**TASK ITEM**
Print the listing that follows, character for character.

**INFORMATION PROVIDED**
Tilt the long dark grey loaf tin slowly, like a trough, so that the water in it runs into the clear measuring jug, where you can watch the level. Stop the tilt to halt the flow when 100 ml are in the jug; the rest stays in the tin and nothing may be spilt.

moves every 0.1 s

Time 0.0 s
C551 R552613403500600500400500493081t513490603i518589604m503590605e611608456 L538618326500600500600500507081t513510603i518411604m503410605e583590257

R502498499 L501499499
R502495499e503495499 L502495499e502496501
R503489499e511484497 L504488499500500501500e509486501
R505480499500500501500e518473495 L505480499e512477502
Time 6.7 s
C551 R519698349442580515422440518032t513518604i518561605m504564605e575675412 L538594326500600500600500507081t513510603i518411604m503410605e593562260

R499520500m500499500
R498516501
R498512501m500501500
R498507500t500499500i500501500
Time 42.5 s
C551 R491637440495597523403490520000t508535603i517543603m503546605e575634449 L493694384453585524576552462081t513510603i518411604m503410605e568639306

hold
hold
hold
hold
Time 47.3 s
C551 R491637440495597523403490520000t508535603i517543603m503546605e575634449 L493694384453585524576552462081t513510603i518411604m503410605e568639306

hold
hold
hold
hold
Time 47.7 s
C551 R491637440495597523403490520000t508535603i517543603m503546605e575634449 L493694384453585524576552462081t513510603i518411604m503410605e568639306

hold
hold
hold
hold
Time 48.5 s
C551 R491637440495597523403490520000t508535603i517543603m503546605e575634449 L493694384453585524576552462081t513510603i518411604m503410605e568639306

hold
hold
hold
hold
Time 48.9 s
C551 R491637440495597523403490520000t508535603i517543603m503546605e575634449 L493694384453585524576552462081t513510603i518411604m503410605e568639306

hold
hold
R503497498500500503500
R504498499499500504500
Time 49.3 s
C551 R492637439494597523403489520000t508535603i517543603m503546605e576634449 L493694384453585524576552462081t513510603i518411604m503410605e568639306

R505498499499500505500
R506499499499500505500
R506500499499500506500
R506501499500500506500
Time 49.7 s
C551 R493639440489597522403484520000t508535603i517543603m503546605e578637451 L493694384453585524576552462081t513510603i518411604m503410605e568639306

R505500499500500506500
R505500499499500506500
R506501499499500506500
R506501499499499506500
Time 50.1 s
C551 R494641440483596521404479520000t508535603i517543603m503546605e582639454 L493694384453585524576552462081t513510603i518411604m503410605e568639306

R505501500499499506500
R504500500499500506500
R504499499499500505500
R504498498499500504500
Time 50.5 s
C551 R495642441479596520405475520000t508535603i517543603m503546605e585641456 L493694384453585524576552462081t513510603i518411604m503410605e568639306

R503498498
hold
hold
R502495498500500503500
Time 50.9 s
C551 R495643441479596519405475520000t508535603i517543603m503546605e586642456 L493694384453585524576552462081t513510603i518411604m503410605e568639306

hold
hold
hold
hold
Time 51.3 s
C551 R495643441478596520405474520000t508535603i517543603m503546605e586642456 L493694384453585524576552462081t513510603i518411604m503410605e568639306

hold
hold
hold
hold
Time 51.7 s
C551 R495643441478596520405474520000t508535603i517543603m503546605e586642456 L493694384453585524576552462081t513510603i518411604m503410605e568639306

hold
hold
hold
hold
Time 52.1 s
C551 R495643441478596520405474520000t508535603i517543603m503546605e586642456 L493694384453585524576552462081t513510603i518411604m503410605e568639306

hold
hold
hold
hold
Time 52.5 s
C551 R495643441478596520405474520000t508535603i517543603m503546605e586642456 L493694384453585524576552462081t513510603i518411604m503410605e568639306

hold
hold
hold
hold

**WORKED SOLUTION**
Tilt the long dark grey loaf tin slowly, like a trough, so that the water in it runs into the clear measuring jug, where you can watch the level. Stop the tilt to halt the flow when 100 ml are in the jug; the rest stays in the tin and nothing may be spilt.

moves every 0.1 s

Time 0.0 s
C551 R552613403500600500400500493081t513490603i518589604m503590605e611608456 L538618326500600500600500507081t513510603i518411604m503410605e583590257

R502498499 L501499499
R502495499e503495499 L502495499e502496501
R503489499e511484497 L504488499500500501500e509486501
R505480499500500501500e518473495 L505480499e512477502
Time 6.7 s
C551 R519698349442580515422440518032t513518604i518561605m504564605e575675412 L538594326500600500600500507081t513510603i518411604m503410605e593562260

R499520500m500499500
R498516501
R498512501m500501500
R498507500t500499500i500501500
Time 42.5 s
C551 R491637440495597523403490520000t508535603i517543603m503546605e575634449 L493694384453585524576552462081t513510603i518411604m503410605e568639306

hold
hold
hold
hold
Time 47.3 s
C551 R491637440495597523403490520000t508535603i517543603m503546605e575634449 L493694384453585524576552462081t513510603i518411604m503410605e568639306

hold
hold
hold
hold
Time 47.7 s
C551 R491637440495597523403490520000t508535603i517543603m503546605e575634449 L493694384453585524576552462081t513510603i518411604m503410605e568639306

hold
hold
hold
hold
Time 48.5 s
C551 R491637440495597523403490520000t508535603i517543603m503546605e575634449 L493694384453585524576552462081t513510603i518411604m503410605e568639306

hold
hold
hold
hold
Time 48.9 s
C551 R491637440495597523403490520000t508535603i517543603m503546605e575634449 L493694384453585524576552462081t513510603i518411604m503410605e568639306

hold
hold
R503497498500500503500
R504498499499500504500
Time 49.3 s
C551 R492637439494597523403489520000t508535603i517543603m503546605e576634449 L493694384453585524576552462081t513510603i518411604m503410605e568639306

R505498499499500505500
R506499499499500505500
R506500499499500506500
R506501499500500506500
Time 49.7 s
C551 R493639440489597522403484520000t508535603i517543603m503546605e578637451 L493694384453585524576552462081t513510603i518411604m503410605e568639306

R505500499500500506500
R505500499499500506500
R506501499499500506500
R506501499499499506500
Time 50.1 s
C551 R494641440483596521404479520000t508535603i517543603m503546605e582639454 L493694384453585524576552462081t513510603i518411604m503410605e568639306

R505501500499499506500
R504500500499500506500
R504499499499500505500
R504498498499500504500
Time 50.5 s
C551 R495642441479596520405475520000t508535603i517543603m503546605e585641456 L493694384453585524576552462081t513510603i518411604m503410605e568639306

R503498498
hold
hold
R502495498500500503500
Time 50.9 s
C551 R495643441479596519405475520000t508535603i517543603m503546605e586642456 L493694384453585524576552462081t513510603i518411604m503410605e568639306

hold
hold
hold
hold
Time 51.3 s
C551 R495643441478596520405474520000t508535603i517543603m503546605e586642456 L493694384453585524576552462081t513510603i518411604m503410605e568639306

hold
hold
hold
hold
Time 51.7 s
C551 R495643441478596520405474520000t508535603i517543603m503546605e586642456 L493694384453585524576552462081t513510603i518411604m503410605e568639306

hold
hold
hold
hold
Time 52.1 s
C551 R495643441478596520405474520000t508535603i517543603m503546605e586642456 L493694384453585524576552462081t513510603i518411604m503410605e568639306

hold
hold
hold
hold
Time 52.5 s
C551 R495643441478596520405474520000t508535603i517543603m503546605e586642456 L493694384453585524576552462081t513510603i518411604m503410605e568639306

hold
hold
hold
hold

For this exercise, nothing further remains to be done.